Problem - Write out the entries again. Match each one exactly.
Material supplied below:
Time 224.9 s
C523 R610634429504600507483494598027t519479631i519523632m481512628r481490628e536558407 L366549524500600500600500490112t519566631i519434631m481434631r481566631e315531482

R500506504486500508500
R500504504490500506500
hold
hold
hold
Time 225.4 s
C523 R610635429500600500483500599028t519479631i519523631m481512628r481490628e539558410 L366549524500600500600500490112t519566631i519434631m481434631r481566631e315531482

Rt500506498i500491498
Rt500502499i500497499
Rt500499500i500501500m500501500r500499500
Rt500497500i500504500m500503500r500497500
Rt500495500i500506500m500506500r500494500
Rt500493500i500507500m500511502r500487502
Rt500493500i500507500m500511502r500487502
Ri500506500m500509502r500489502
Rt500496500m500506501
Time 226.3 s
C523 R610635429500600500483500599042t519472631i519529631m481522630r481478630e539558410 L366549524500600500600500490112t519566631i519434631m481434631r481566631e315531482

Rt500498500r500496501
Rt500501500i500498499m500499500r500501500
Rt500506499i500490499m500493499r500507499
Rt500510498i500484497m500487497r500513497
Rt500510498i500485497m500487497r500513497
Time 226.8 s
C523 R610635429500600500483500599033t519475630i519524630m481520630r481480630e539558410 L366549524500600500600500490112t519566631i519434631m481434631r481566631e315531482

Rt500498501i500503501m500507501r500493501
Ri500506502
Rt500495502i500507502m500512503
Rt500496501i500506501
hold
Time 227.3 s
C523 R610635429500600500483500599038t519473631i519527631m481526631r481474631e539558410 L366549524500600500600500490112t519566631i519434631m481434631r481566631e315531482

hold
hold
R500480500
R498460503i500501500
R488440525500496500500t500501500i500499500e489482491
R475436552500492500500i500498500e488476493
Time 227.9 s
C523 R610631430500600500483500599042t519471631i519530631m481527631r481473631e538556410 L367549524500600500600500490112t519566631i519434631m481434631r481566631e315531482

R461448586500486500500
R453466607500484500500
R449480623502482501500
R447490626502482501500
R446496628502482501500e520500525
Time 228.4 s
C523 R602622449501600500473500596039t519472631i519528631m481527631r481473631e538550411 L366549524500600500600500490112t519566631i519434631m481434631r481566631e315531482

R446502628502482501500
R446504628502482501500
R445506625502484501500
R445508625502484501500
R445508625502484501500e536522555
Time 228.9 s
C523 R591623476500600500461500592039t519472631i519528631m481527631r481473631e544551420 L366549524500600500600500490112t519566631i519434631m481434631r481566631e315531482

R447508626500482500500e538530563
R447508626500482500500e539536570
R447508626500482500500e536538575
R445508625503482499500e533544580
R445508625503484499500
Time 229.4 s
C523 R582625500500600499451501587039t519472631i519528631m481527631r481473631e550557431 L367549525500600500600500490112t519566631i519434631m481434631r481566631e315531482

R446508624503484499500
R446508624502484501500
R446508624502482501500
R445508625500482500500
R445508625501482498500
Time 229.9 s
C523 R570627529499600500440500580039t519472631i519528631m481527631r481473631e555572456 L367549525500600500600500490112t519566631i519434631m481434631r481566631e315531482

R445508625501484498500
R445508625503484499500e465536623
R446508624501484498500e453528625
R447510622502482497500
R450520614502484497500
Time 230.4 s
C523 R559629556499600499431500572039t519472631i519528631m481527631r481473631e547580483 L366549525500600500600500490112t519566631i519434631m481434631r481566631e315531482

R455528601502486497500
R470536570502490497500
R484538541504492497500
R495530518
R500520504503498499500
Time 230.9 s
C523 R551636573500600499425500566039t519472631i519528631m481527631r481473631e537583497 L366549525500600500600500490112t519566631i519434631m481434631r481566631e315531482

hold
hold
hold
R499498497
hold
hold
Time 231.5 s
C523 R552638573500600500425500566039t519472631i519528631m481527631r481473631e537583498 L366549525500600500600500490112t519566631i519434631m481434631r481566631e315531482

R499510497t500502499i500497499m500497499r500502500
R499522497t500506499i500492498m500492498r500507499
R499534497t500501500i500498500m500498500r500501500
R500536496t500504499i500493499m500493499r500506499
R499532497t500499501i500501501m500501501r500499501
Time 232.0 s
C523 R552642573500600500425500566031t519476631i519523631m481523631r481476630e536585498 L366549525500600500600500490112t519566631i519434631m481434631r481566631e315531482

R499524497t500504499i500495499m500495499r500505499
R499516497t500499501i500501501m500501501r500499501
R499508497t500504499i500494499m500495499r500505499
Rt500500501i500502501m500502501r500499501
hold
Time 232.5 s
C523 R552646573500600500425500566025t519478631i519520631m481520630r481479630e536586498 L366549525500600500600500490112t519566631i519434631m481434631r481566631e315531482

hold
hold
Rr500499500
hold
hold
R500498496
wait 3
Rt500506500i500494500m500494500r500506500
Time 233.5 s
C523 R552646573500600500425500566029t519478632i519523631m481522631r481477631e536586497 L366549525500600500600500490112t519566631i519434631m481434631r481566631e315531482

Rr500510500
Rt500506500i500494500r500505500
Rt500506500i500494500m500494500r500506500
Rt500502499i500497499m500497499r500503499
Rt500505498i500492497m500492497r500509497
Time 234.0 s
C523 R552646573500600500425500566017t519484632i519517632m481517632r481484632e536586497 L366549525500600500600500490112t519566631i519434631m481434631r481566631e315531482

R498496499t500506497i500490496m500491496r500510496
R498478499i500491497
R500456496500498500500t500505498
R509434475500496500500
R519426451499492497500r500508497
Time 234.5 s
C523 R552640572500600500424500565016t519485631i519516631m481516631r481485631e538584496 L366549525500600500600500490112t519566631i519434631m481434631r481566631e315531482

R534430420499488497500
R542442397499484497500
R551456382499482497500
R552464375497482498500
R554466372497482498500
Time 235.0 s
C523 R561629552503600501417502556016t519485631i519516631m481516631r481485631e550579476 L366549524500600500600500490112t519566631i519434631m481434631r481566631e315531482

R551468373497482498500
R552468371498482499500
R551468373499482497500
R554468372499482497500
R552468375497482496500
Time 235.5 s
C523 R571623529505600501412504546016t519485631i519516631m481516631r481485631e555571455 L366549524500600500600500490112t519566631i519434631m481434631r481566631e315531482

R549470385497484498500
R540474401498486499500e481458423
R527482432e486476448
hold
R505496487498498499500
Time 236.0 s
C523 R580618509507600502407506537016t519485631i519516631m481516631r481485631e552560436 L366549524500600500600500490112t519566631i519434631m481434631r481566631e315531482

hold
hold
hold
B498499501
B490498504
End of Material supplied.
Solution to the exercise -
Time 224.9 s
C523 R610634429504600507483494598027t519479631i519523632m481512628r481490628e536558407 L366549524500600500600500490112t519566631i519434631m481434631r481566631e315531482

R500506504486500508500
R500504504490500506500
hold
hold
hold
Time 225.4 s
C523 R610635429500600500483500599028t519479631i519523631m481512628r481490628e539558410 L366549524500600500600500490112t519566631i519434631m481434631r481566631e315531482

Rt500506498i500491498
Rt500502499i500497499
Rt500499500i500501500m500501500r500499500
Rt500497500i500504500m500503500r500497500
Rt500495500i500506500m500506500r500494500
Rt500493500i500507500m500511502r500487502
Rt500493500i500507500m500511502r500487502
Ri500506500m500509502r500489502
Rt500496500m500506501
Time 226.3 s
C523 R610635429500600500483500599042t519472631i519529631m481522630r481478630e539558410 L366549524500600500600500490112t519566631i519434631m481434631r481566631e315531482

Rt500498500r500496501
Rt500501500i500498499m500499500r500501500
Rt500506499i500490499m500493499r500507499
Rt500510498i500484497m500487497r500513497
Rt500510498i500485497m500487497r500513497
Time 226.8 s
C523 R610635429500600500483500599033t519475630i519524630m481520630r481480630e539558410 L366549524500600500600500490112t519566631i519434631m481434631r481566631e315531482

Rt500498501i500503501m500507501r500493501
Ri500506502
Rt500495502i500507502m500512503
Rt500496501i500506501
hold
Time 227.3 s
C523 R610635429500600500483500599038t519473631i519527631m481526631r481474631e539558410 L366549524500600500600500490112t519566631i519434631m481434631r481566631e315531482

hold
hold
R500480500
R498460503i500501500
R488440525500496500500t500501500i500499500e489482491
R475436552500492500500i500498500e488476493
Time 227.9 s
C523 R610631430500600500483500599042t519471631i519530631m481527631r481473631e538556410 L367549524500600500600500490112t519566631i519434631m481434631r481566631e315531482

R461448586500486500500
R453466607500484500500
R449480623502482501500
R447490626502482501500
R446496628502482501500e520500525
Time 228.4 s
C523 R602622449501600500473500596039t519472631i519528631m481527631r481473631e538550411 L366549524500600500600500490112t519566631i519434631m481434631r481566631e315531482

R446502628502482501500
R446504628502482501500
R445506625502484501500
R445508625502484501500
R445508625502484501500e536522555
Time 228.9 s
C523 R591623476500600500461500592039t519472631i519528631m481527631r481473631e544551420 L366549524500600500600500490112t519566631i519434631m481434631r481566631e315531482

R447508626500482500500e538530563
R447508626500482500500e539536570
R447508626500482500500e536538575
R445508625503482499500e533544580
R445508625503484499500
Time 229.4 s
C523 R582625500500600499451501587039t519472631i519528631m481527631r481473631e550557431 L367549525500600500600500490112t519566631i519434631m481434631r481566631e315531482

R446508624503484499500
R446508624502484501500
R446508624502482501500
R445508625500482500500
R445508625501482498500
Time 229.9 s
C523 R570627529499600500440500580039t519472631i519528631m481527631r481473631e555572456 L367549525500600500600500490112t519566631i519434631m481434631r481566631e315531482

R445508625501484498500
R445508625503484499500e465536623
R446508624501484498500e453528625
R447510622502482497500
R450520614502484497500
Time 230.4 s
C523 R559629556499600499431500572039t519472631i519528631m481527631r481473631e547580483 L366549525500600500600500490112t519566631i519434631m481434631r481566631e315531482

R455528601502486497500
R470536570502490497500
R484538541504492497500
R495530518
R500520504503498499500
Time 230.9 s
C523 R551636573500600499425500566039t519472631i519528631m481527631r481473631e537583497 L366549525500600500600500490112t519566631i519434631m481434631r481566631e315531482

hold
hold
hold
R499498497
hold
hold
Time 231.5 s
C523 R552638573500600500425500566039t519472631i519528631m481527631r481473631e537583498 L366549525500600500600500490112t519566631i519434631m481434631r481566631e315531482

R499510497t500502499i500497499m500497499r500502500
R499522497t500506499i500492498m500492498r500507499
R499534497t500501500i500498500m500498500r500501500
R500536496t500504499i500493499m500493499r500506499
R499532497t500499501i500501501m500501501r500499501
Time 232.0 s
C523 R552642573500600500425500566031t519476631i519523631m481523631r481476630e536585498 L366549525500600500600500490112t519566631i519434631m481434631r481566631e315531482

R499524497t500504499i500495499m500495499r500505499
R499516497t500499501i500501501m500501501r500499501
R499508497t500504499i500494499m500495499r500505499
Rt500500501i500502501m500502501r500499501
hold
Time 232.5 s
C523 R552646573500600500425500566025t519478631i519520631m481520630r481479630e536586498 L366549525500600500600500490112t519566631i519434631m481434631r481566631e315531482

hold
hold
Rr500499500
hold
hold
R500498496
wait 3
Rt500506500i500494500m500494500r500506500
Time 233.5 s
C523 R552646573500600500425500566029t519478632i519523631m481522631r481477631e536586497 L366549525500600500600500490112t519566631i519434631m481434631r481566631e315531482

Rr500510500
Rt500506500i500494500r500505500
Rt500506500i500494500m500494500r500506500
Rt500502499i500497499m500497499r500503499
Rt500505498i500492497m500492497r500509497
Time 234.0 s
C523 R552646573500600500425500566017t519484632i519517632m481517632r481484632e536586497 L366549525500600500600500490112t519566631i519434631m481434631r481566631e315531482

R498496499t500506497i500490496m500491496r500510496
R498478499i500491497
R500456496500498500500t500505498
R509434475500496500500
R519426451499492497500r500508497
Time 234.5 s
C523 R552640572500600500424500565016t519485631i519516631m481516631r481485631e538584496 L366549525500600500600500490112t519566631i519434631m481434631r481566631e315531482

R534430420499488497500
R542442397499484497500
R551456382499482497500
R552464375497482498500
R554466372497482498500
Time 235.0 s
C523 R561629552503600501417502556016t519485631i519516631m481516631r481485631e550579476 L366549524500600500600500490112t519566631i519434631m481434631r481566631e315531482

R551468373497482498500
R552468371498482499500
R551468373499482497500
R554468372499482497500
R552468375497482496500
Time 235.5 s
C523 R571623529505600501412504546016t519485631i519516631m481516631r481485631e555571455 L366549524500600500600500490112t519566631i519434631m481434631r481566631e315531482

R549470385497484498500
R540474401498486499500e481458423
R527482432e486476448
hold
R505496487498498499500
Time 236.0 s
C523 R580618509507600502407506537016t519485631i519516631m481516631r481485631e552560436 L366549524500600500600500490112t519566631i519434631m481434631r481566631e315531482

hold
hold
hold
B498499501
B490498504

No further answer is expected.